Thursday, October 20, 2011

It's Still The Wrong Question....

I spoke to someone today who said "you have to accept that he wants a divorce."  I paused to straighten my face because after 6 years of hearing that (and mostly not from him by now) accompanied by absolutely nothing realistic happening toward a divorce - all I can do is laugh and shake my head.  And what does this person think I have done or could do to prevent it?  If he WANTED one - he would have gotten one.  

My dad used to say 'People in hell WANT ice water' - ridiculous - they want it but are without the wherewithal to get it because of the circumstances they chose for themselves. 
And at the end of the day - it's never been about me or our marriage.  It wasn't then and it isn't now.

It becomes clearer and clearer to me at least that there is much external at work to make this happen.  Very unfortunate and pretty ungodly. With all the waiting that external parties have invested in - it seems someone should have asked -"what do you want from or with me?"  And after all this time that question has been answered - whether it was asked or not - the response is clearly 'nothing more than what we have now.'

The question should not be about the divorce of a married couple. Instead of asking why the couple is not divorced and continue to support dissension, discord and estrangement - the question should have ALWAYS been about the desired, hoped for, planned expected future that the onlookers and external parties were 'hoping' and waiting on.  Clarity, commitment or real vision for the future will propel you forward no matter what else is transpiring.  Without that sort of motivation you can very easily slip into simply maintaining the status quo.  
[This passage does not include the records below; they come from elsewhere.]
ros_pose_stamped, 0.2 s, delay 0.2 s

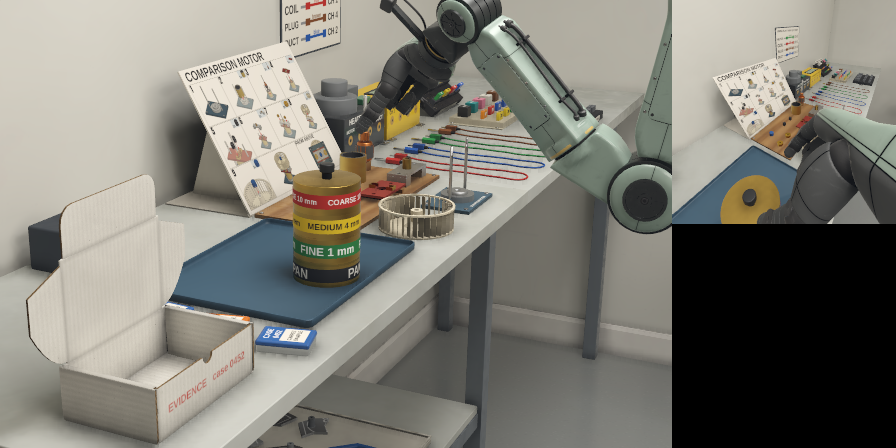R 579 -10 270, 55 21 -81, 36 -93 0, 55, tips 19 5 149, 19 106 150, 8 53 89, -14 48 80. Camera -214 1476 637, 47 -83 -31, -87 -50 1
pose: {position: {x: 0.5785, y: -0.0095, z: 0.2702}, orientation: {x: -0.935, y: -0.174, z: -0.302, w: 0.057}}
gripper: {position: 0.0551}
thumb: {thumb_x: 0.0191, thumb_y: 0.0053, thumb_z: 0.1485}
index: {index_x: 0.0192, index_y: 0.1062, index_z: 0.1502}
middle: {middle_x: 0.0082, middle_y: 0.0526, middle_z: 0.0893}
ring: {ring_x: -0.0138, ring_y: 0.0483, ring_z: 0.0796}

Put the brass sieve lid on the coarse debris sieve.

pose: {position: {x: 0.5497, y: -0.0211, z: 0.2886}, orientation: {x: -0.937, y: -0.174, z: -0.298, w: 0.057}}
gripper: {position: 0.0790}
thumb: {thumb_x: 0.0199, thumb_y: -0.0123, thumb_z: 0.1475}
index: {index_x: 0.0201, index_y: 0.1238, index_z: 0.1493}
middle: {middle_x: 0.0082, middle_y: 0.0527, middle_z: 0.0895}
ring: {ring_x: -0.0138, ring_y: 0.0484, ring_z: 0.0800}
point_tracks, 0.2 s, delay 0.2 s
So the question is "What do you want your future to look like?"  That was the approach I took and it has allowed me to move forward so that when all things are resolved I AM already where I want to be or at least on the road to it.



An interesting question from Pastor Byron MacDonald:  "Are you standing in the way of someone's encounter with God?"
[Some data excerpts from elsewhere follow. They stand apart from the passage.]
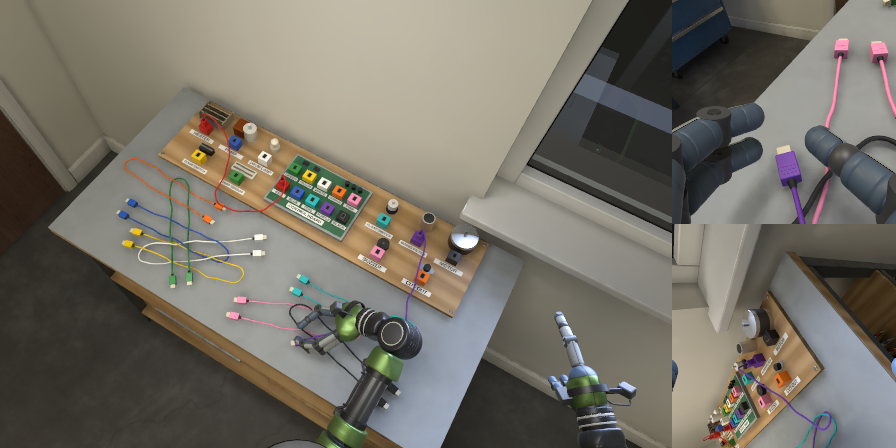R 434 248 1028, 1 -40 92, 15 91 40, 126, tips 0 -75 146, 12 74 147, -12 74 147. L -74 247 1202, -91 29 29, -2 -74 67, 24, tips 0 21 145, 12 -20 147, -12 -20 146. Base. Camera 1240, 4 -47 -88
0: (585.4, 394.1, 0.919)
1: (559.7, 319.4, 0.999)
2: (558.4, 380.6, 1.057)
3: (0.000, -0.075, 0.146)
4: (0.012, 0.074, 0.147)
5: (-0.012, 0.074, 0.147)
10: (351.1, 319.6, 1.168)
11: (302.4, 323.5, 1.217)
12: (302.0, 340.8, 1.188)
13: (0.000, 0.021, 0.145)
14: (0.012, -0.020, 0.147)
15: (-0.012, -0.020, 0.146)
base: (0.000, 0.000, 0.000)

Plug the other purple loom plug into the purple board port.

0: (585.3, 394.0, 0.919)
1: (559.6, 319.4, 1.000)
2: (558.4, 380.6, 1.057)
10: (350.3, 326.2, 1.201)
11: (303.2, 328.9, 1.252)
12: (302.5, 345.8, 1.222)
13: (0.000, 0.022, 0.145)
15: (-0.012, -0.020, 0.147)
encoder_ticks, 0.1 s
This made me think of a few people who say they were just being supportive.  I wonder if they recognize the desire for their own priorities in their offered support.  Was there ever a time to step back and really looking at the consequences they were encouraging with their support?  Maybe the happiness they were encouraging was not what God had planned for the person to get from the circumstances they were in.  And if the support offered sanctioned and encouraged morally offensive behavior - then the answer is clear the only support was for their own agenda.
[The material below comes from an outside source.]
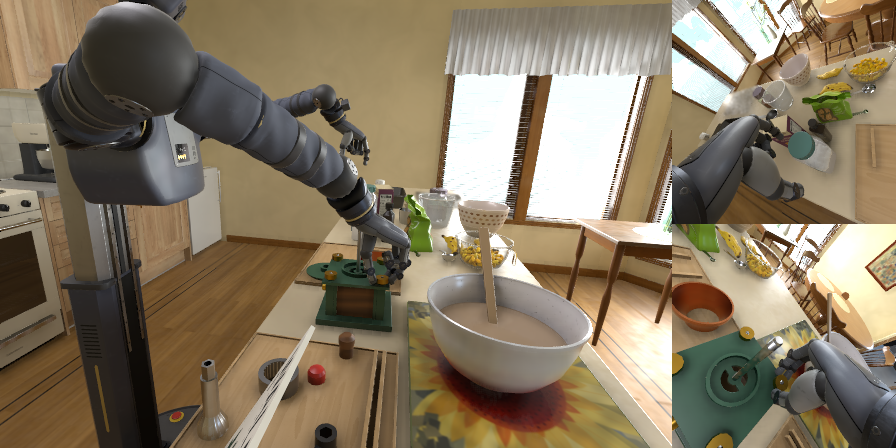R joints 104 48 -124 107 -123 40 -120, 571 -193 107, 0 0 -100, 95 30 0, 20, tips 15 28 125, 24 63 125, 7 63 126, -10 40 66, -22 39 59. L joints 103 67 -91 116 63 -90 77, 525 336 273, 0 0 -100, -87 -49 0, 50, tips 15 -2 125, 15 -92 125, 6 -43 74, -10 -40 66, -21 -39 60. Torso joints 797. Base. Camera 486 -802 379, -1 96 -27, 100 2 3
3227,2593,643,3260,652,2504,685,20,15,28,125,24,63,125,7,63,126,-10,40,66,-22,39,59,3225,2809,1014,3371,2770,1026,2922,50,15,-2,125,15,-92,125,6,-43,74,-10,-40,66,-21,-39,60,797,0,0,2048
Thursday, October 13, 2011

It's time to take the sex appeal out of adultery.


It's time to take the sex appeal out of adultery.  Referring to adultery as a ‘love triangle’ allows it to be excused/romanticized as the unfortunate fate of star-crossed lovers.  The reality is that love seldom if ever has anything to do with it.  
They say a picture is worth 1000 words, so rather than continue trying to find words that are not tinged with my feelings about my experience with the subject, here's the picture: 


Monday, October 3, 2011

Faithfulness

The other day, someone commented to me that they respected the faithfulness I had to my husband in this season of estrangement and conflict.  And I thought with a chuckle, "That's what you think I'm being faithful to?" It's actually much simpler than that - I simply being faithful and respectful to MY own values, he has far less to do with my choices.  It has to do with how I see myself as a person more than what I expect from my husband in the future.

It must be a hard concept for some - the idea that until you are faithful to yourself you can be faithful to no one else.  That also implies that you have the maturity to know what you value and have enough self-control to practice the standard of conduct that is consistent with your values. 

I respect my values and the beliefs that they are founded upon.  Therefore, acting in accordance with them, although some times challenging, is the goal.   It is about living an authentic and truthful life.  If you have values that you are not comfortable espousing or living something is out of whack - your beliefs or behavior.  The work of life involves bringing those things into harmonious alignment.